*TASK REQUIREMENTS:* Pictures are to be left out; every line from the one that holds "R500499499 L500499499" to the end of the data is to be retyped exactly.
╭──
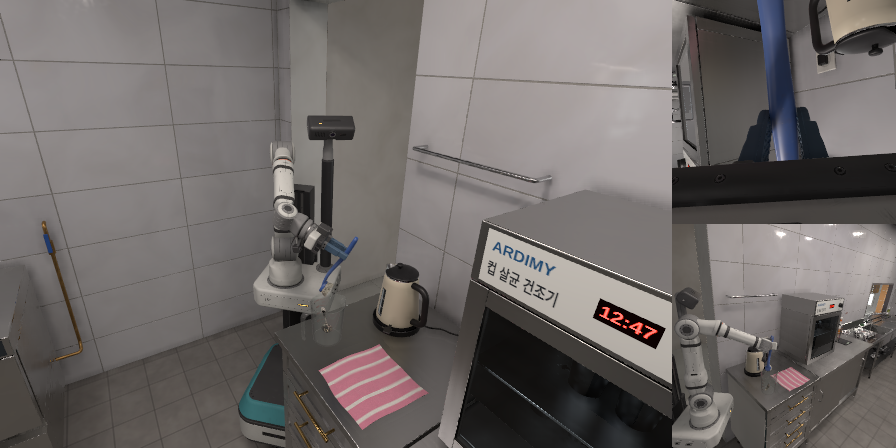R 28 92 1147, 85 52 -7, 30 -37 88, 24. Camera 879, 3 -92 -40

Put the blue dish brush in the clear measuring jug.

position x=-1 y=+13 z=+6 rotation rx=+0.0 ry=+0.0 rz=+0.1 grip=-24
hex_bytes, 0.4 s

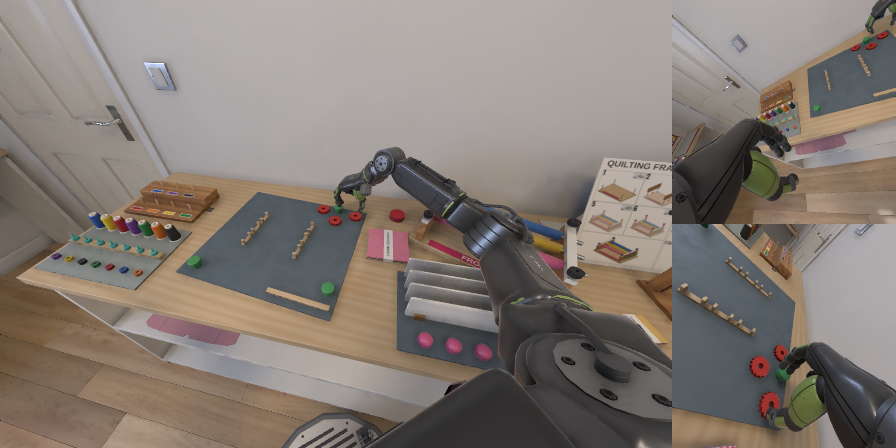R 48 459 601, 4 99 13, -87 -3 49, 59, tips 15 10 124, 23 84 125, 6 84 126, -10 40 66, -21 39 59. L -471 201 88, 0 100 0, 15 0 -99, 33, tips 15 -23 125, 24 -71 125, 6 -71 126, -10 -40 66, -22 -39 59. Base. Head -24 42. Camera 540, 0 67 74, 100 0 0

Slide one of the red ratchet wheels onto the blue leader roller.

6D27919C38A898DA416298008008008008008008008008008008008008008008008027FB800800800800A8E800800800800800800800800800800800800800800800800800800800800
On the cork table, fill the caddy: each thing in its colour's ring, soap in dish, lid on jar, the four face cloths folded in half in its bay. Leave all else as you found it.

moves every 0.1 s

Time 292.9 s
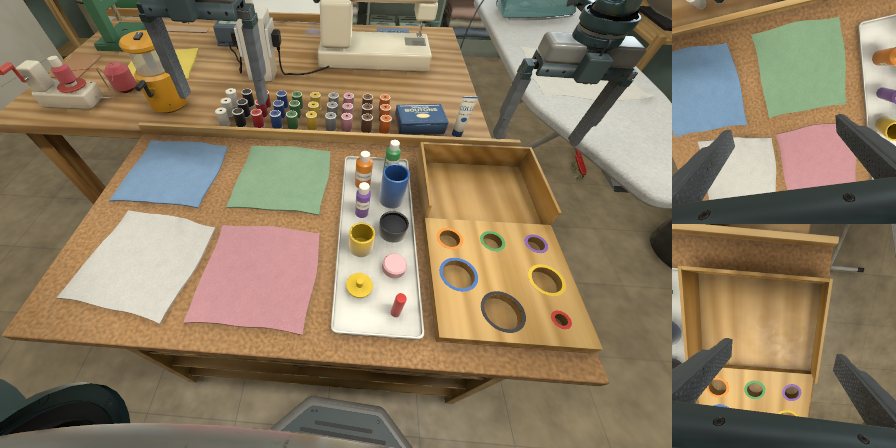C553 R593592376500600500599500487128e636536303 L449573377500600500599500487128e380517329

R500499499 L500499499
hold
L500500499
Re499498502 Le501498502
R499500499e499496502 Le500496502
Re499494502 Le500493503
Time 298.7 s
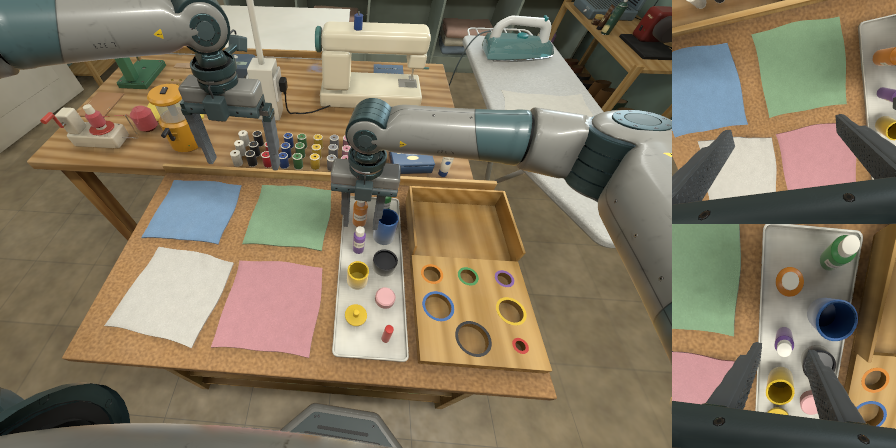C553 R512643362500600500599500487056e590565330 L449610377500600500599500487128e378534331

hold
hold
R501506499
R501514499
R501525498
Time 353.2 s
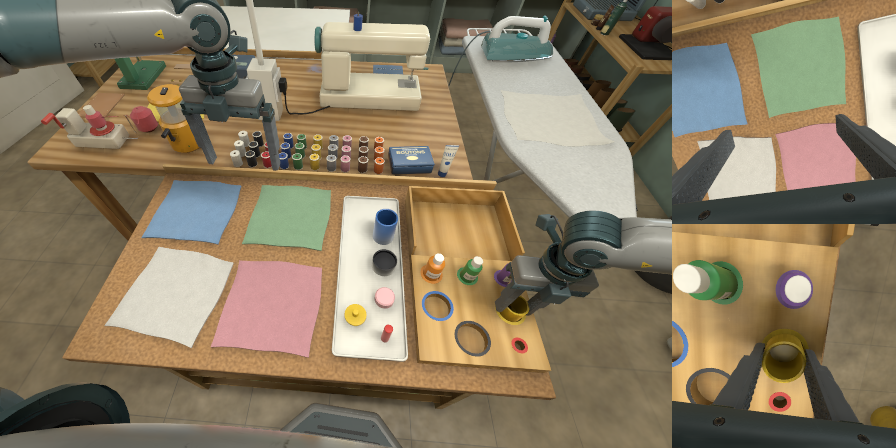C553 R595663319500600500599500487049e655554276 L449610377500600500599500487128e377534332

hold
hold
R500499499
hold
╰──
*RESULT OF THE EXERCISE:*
R500499499 L500499499
hold
L500500499
Re499498502 Le501498502
R499500499e499496502 Le500496502
Re499494502 Le500493503
Time 298.7 s
C553 R512643362500600500599500487056e590565330 L449610377500600500599500487128e378534331

hold
hold
R501506499
R501514499
R501525498
Time 353.2 s
C553 R595663319500600500599500487049e655554276 L449610377500600500599500487128e377534332

hold
hold
R500499499
hold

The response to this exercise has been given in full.